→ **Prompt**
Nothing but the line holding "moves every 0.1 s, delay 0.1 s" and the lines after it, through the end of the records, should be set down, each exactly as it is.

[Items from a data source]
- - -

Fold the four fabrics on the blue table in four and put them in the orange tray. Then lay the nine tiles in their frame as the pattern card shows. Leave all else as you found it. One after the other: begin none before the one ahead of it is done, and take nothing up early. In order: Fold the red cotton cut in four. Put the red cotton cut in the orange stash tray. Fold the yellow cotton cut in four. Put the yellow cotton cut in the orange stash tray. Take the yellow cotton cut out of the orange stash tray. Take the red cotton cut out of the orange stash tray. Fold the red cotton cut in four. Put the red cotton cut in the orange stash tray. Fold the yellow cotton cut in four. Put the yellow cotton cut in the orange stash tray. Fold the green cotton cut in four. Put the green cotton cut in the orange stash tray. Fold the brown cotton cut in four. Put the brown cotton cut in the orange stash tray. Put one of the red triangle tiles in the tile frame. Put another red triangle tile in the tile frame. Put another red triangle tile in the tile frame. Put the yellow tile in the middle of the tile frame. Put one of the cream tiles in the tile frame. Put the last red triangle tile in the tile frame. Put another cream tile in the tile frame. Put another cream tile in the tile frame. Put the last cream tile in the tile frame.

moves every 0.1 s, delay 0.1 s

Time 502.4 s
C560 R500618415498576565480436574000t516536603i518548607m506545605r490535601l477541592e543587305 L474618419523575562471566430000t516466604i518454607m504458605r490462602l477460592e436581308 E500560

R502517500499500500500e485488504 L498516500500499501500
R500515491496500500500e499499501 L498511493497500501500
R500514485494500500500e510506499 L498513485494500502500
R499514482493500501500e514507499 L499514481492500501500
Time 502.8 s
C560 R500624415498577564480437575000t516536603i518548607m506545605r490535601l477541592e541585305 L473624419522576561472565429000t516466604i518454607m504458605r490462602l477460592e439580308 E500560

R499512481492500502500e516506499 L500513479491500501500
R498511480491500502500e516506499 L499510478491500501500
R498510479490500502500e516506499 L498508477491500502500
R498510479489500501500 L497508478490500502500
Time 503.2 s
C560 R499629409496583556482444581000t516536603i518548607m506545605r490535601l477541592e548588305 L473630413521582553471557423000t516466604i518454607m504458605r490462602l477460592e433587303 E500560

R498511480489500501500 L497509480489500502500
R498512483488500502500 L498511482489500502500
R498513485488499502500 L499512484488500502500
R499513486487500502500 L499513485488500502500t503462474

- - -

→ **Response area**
moves every 0.1 s, delay 0.1 s

Time 502.4 s
C560 R500618415498576565480436574000t516536603i518548607m506545605r490535601l477541592e543587305 L474618419523575562471566430000t516466604i518454607m504458605r490462602l477460592e436581308 E500560

R502517500499500500500e485488504 L498516500500499501500
R500515491496500500500e499499501 L498511493497500501500
R500514485494500500500e510506499 L498513485494500502500
R499514482493500501500e514507499 L499514481492500501500
Time 502.8 s
C560 R500624415498577564480437575000t516536603i518548607m506545605r490535601l477541592e541585305 L473624419522576561472565429000t516466604i518454607m504458605r490462602l477460592e439580308 E500560

R499512481492500502500e516506499 L500513479491500501500
R498511480491500502500e516506499 L499510478491500501500
R498510479490500502500e516506499 L498508477491500502500
R498510479489500501500 L497508478490500502500
Time 503.2 s
C560 R499629409496583556482444581000t516536603i518548607m506545605r490535601l477541592e548588305 L473630413521582553471557423000t516466604i518454607m504458605r490462602l477460592e433587303 E500560

R498511480489500501500 L497509480489500502500
R498512483488500502500 L498511482489500502500
R498513485488499502500 L499512484488500502500
R499513486487500502500 L499513485488500502500t503462474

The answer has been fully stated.